ECLI:NL:HR:2011:BQ7398

Hoge Raad

Datum uitspraak
10 juni 2011
Publicatiedatum
5 april 2013
Zaaknummer
10/02327
Instantie
Hoge Raad
Type
Uitspraak
Procedures
  • Cassatie
Vindplaatsen
  • Rechtspraak.nl
AI samenvatting door LexboostAutomatisch gegenereerd

Cassatieberoep tegen uitspraak Centrale Raad van Beroep inzake WAO

In deze zaak heeft de Hoge Raad op 10 juni 2011 uitspraak gedaan in het cassatieberoep van X te Z, Oostenrijk, tegen een eerdere uitspraak van de Centrale Raad van Beroep van 17 maart 2010, nr. 08/3602 WAO. Het cassatieberoep was ingesteld naar aanleiding van een uitspraak van de Rechtbank te Amsterdam (nr. 07/650) betreffende een besluit van het Uitvoeringsinstituut werknemersverzekeringen (UWV) ingevolge de Wet op de arbeidsongeschiktheidsverzekering (WAO).

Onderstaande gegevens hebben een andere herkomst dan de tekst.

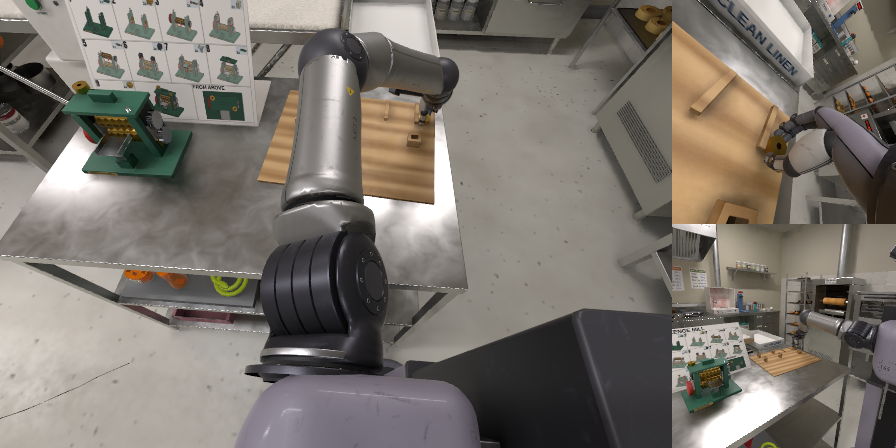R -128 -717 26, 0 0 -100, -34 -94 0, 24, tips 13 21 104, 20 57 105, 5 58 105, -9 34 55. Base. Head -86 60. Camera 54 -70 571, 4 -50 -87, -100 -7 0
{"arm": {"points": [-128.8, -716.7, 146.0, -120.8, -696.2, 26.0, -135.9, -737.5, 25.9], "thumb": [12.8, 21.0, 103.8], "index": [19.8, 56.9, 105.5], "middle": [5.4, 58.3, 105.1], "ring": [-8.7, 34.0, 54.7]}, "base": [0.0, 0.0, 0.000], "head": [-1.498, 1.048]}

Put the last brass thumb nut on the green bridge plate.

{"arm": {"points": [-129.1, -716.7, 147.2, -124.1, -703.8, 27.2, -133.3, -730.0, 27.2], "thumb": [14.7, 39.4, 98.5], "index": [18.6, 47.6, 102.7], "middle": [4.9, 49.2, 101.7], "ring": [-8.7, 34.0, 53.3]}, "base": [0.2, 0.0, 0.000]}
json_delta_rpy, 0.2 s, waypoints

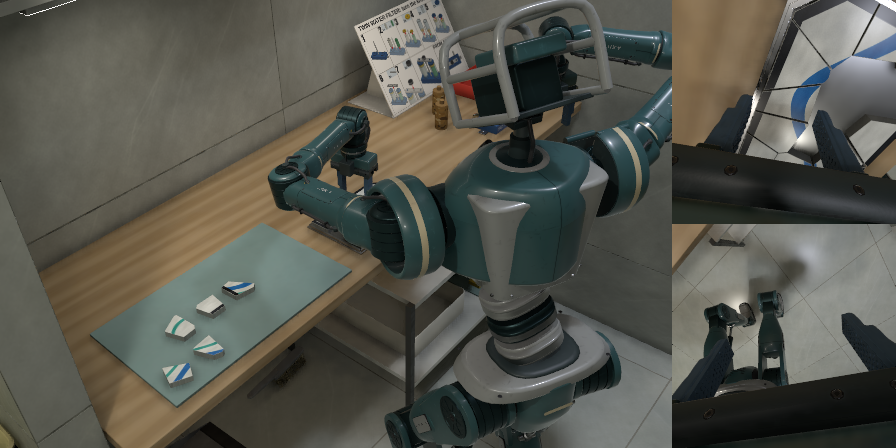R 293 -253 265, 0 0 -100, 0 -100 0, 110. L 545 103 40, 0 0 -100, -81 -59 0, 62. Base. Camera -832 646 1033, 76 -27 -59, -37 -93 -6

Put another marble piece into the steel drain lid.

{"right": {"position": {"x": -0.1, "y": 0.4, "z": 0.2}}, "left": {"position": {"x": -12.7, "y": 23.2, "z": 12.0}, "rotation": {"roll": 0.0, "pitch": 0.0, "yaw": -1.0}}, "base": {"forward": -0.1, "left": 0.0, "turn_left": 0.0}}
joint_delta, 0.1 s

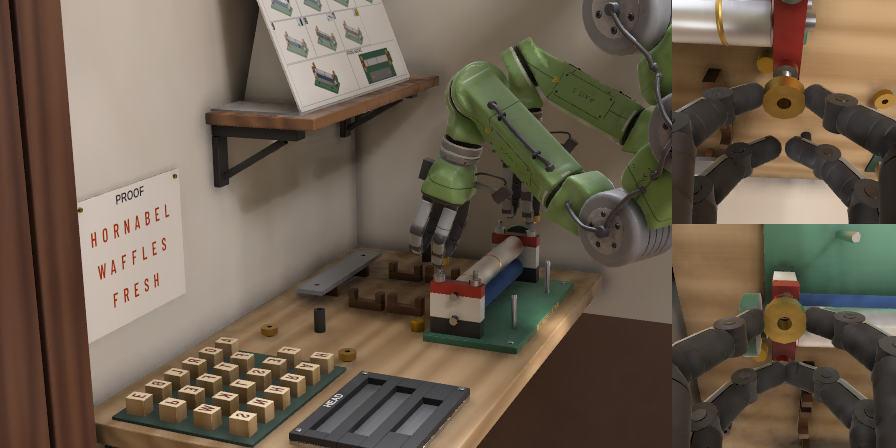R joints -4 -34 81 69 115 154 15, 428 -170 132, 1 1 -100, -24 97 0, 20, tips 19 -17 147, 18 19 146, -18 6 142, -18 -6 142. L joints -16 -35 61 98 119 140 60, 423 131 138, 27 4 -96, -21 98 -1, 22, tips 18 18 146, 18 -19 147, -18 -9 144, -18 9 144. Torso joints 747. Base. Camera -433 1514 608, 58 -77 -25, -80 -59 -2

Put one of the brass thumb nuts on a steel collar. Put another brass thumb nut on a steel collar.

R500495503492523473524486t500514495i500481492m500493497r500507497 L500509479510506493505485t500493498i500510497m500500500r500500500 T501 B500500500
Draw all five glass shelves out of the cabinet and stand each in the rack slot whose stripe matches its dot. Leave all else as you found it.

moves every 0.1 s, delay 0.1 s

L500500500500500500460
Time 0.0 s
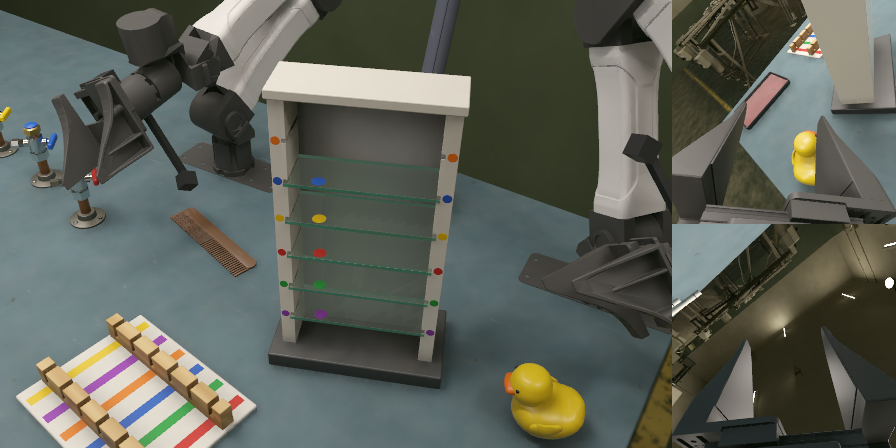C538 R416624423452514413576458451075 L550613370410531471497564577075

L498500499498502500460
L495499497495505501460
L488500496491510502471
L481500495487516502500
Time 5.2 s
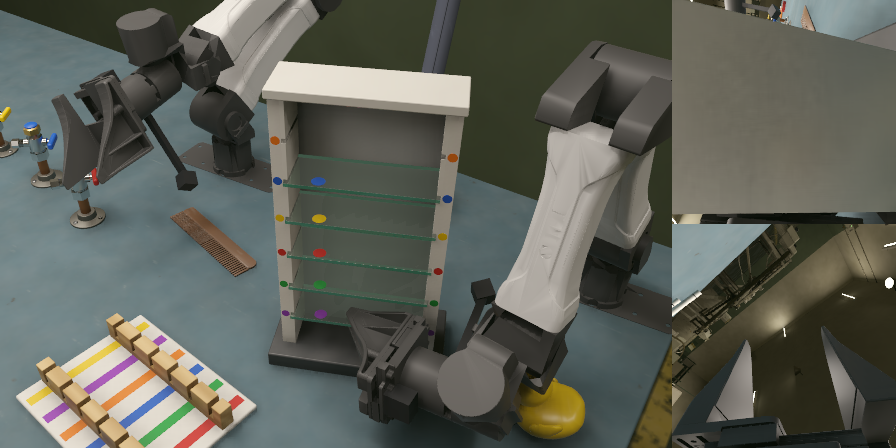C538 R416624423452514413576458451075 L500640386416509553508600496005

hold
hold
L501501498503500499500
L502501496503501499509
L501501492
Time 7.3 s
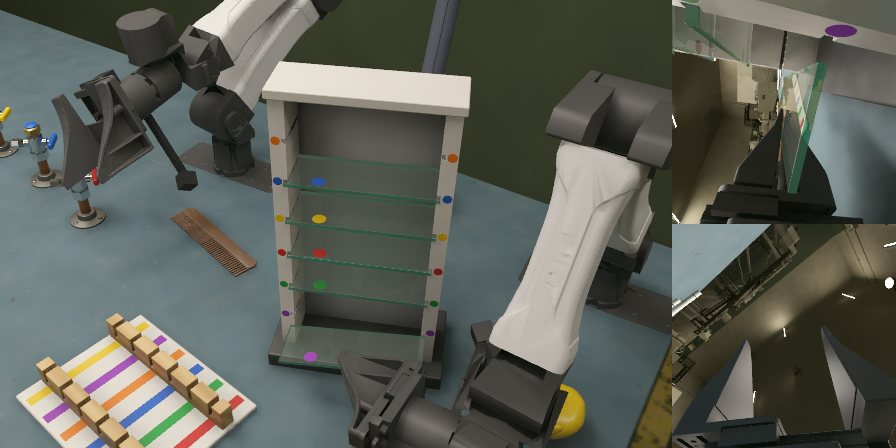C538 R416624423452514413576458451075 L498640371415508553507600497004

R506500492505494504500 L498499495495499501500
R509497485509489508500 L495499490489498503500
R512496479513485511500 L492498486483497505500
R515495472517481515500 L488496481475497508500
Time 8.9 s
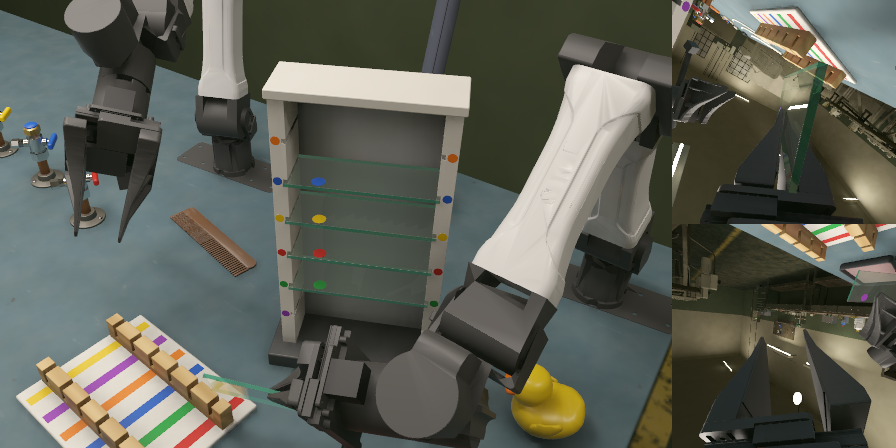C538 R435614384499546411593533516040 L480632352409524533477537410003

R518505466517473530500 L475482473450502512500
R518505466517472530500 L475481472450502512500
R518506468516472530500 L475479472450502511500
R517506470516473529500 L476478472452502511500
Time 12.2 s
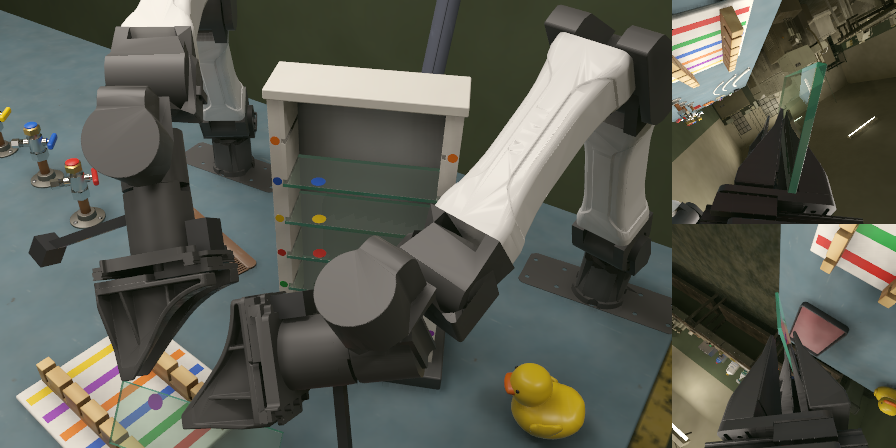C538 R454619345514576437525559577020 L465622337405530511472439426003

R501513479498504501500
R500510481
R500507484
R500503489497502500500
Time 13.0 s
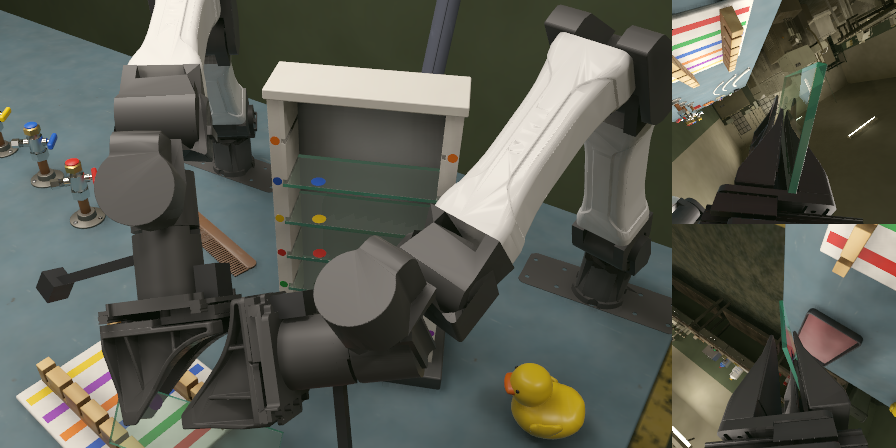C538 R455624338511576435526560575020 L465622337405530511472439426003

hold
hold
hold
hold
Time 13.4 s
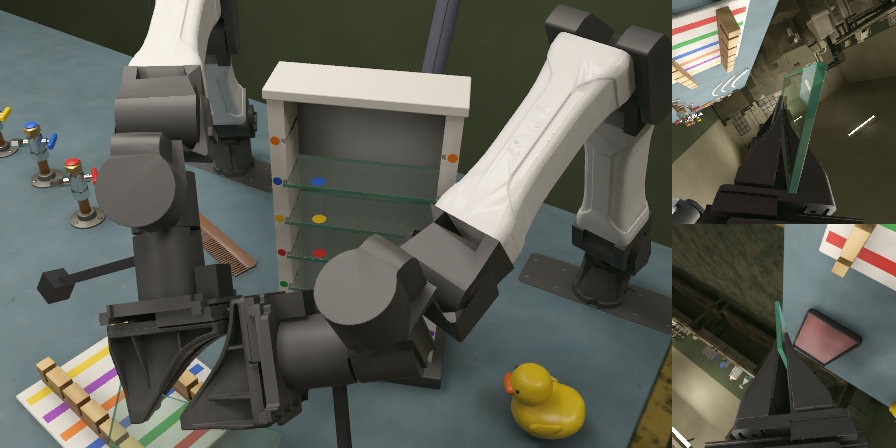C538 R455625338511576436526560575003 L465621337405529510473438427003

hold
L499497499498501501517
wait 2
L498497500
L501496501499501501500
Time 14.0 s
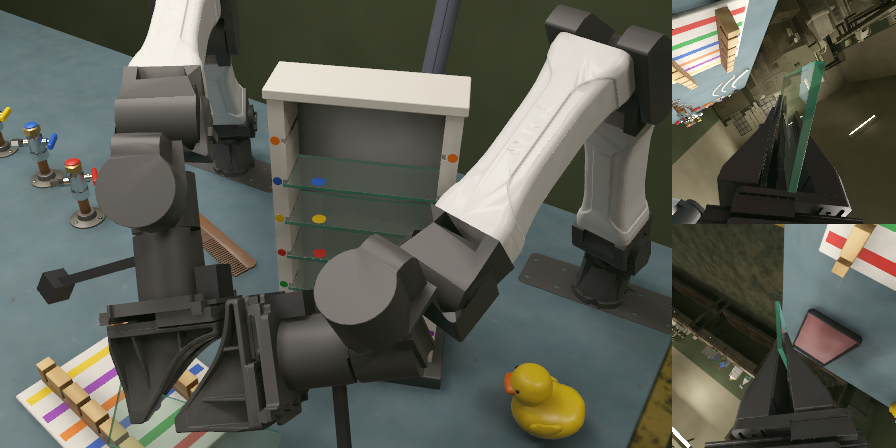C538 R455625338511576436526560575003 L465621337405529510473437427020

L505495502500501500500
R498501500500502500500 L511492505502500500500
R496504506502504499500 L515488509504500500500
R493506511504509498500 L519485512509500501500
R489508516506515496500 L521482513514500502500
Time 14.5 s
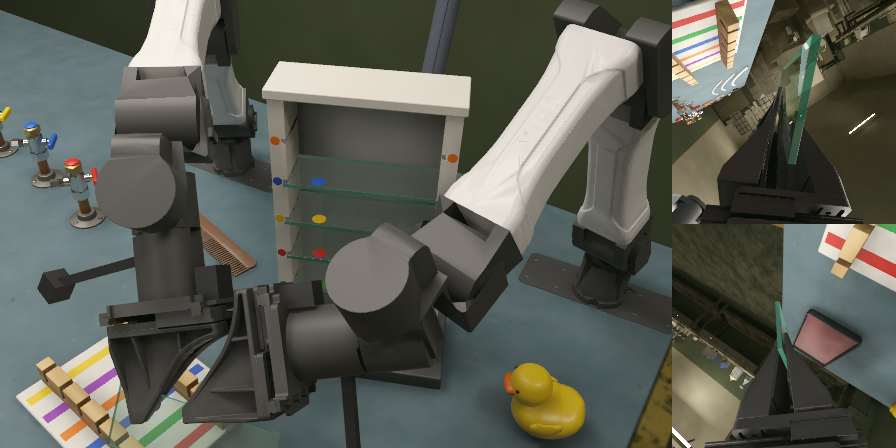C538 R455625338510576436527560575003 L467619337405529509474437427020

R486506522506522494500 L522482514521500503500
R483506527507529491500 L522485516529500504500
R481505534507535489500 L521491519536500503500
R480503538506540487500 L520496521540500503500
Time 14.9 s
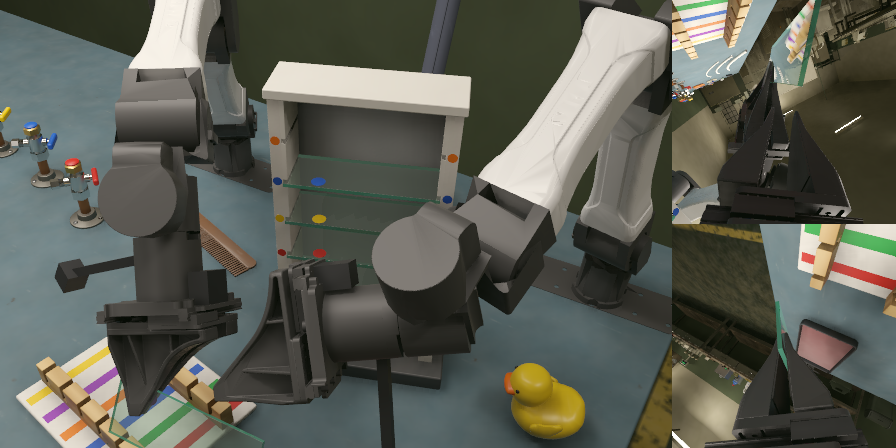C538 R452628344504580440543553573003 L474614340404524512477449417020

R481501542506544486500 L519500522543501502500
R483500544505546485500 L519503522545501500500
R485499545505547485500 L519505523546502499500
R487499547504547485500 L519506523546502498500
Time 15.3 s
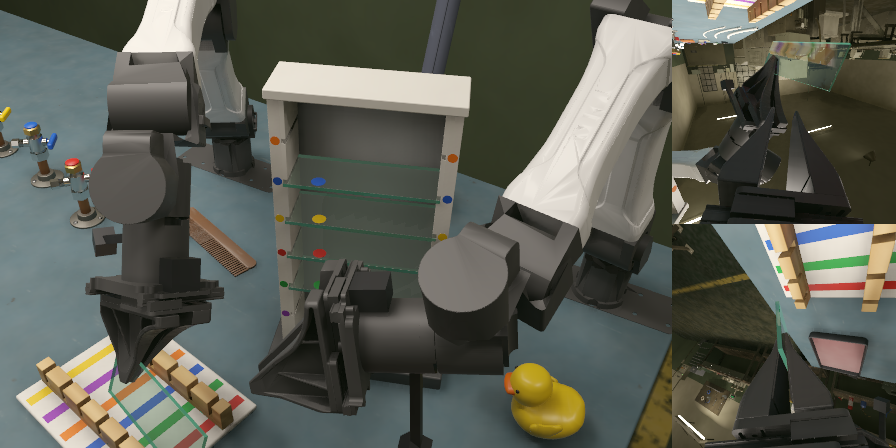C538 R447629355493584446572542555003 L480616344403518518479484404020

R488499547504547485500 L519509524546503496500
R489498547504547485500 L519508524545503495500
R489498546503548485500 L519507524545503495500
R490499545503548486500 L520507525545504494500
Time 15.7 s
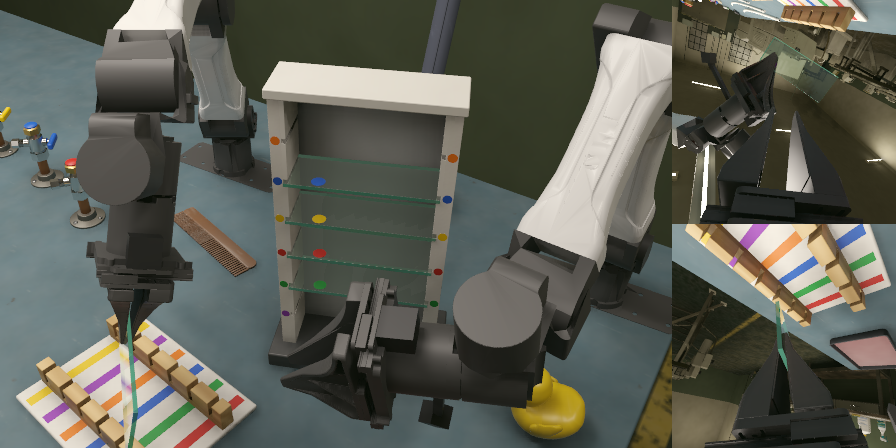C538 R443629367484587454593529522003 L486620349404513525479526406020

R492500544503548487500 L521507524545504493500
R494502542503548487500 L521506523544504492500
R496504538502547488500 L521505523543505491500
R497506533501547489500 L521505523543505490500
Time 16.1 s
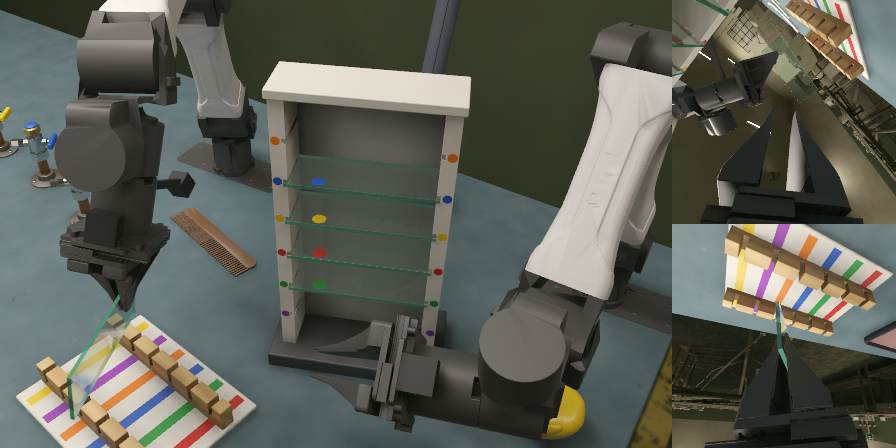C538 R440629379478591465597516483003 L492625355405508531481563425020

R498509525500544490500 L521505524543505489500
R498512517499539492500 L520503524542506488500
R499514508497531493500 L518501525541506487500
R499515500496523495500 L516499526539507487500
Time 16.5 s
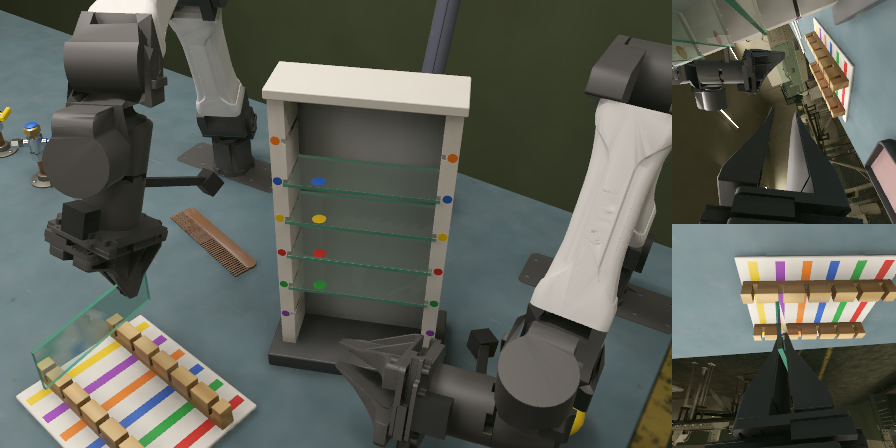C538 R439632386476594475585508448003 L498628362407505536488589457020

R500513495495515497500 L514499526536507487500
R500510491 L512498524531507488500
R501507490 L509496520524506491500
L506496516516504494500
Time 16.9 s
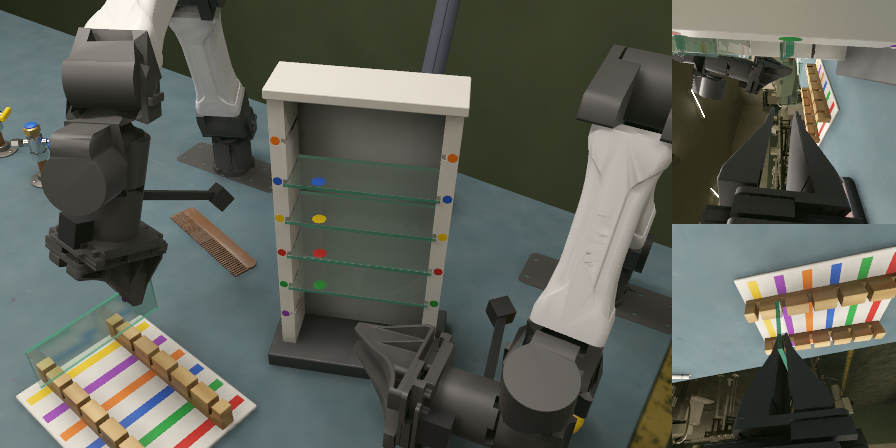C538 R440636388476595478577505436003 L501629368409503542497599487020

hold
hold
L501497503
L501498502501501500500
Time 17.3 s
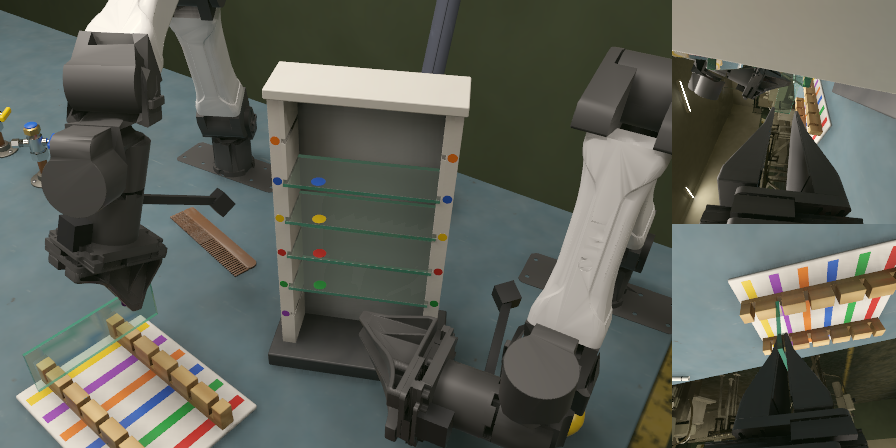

De Hoge Raad heeft vastgesteld dat het beroep in cassatie niet was ingesteld ter zake van schending of verkeerde toepassing van de relevante bepalingen van de WAO, zoals genoemd in artikel 87f, lid 1, van de WAO. Hierdoor konden de aangevoerde klachten niet leiden tot cassatie. De Hoge Raad heeft het beroep in cassatie ongegrond verklaard en geen termen aanwezig geacht voor een veroordeling in de proceskosten. De uitspraak is openbaar uitgesproken door de raadsheer C. Schaap als voorzitter, samen met de raadsheren M.W.C. Feteris en R.J. Koopman, in aanwezigheid van de waarnemend griffier A.I. Boussak-Leeksma.

Uitspraak

nr. 10/02327
10 juni 2011
Arrest
gewezen op het beroep in cassatie van X te Z, Oostenrijk (hierna: belanghebbende) tegen de uitspraak van de Centrale Raad van Beroep van 17 maart 2010, nr. 08/3602 WAO, op het hoger beroep van belanghebbende tegen een uitspraak van de Rechtbank te Amsterdam (nr. 07/650) betreffende een besluit van het Uitvoeringsinstituut werknemersverzekeringen (hierna: hetUWV) ingevolge de Wet op de arbeidsongeschiktheidsverzekering (hierna: de WAO).
1. Geding in cassatie
Belanghebbende heeft tegen de uitspraak van de Centrale Raad beroep in cassatie ingesteld en daarbij een aantal klachten aangevoerd.
2. Beoordeling van de klachten
Ingevolge artikel 87f, lid 1, van de WAO kan beroep in cassatie worden ingesteld tegen uitspraken van de Centrale Raad ter zake van schending of verkeerde toepassing van de artikelen 1, derde tot en met zevende lid, 2 tot en met 11, en 13, eerste lid, en de daarop berustende bepalingen.
Het onderhavige cassatieberoep is echter niet ingesteld ter zake van schending of verkeerde toepassing van voormelde bepalingen. De klachten kunnen derhalve niet tot cassatie leiden.
3. Proceskosten
De Hoge Raad acht geen termen aanwezig voor een veroordeling in de proceskosten.
4. Beslissing
De Hoge Raad verklaart het beroep in cassatie ongegrond.
Dit arrest is gewezen door de raadsheer C. Schaap als voorzitter, en de raadsheren M.W.C. Feteris en R.J. Koopman, in tegenwoordigheid van de waarnemend griffier A.I. Boussak-Leeksma, en in het openbaar uitgesproken op 10 juni 2011.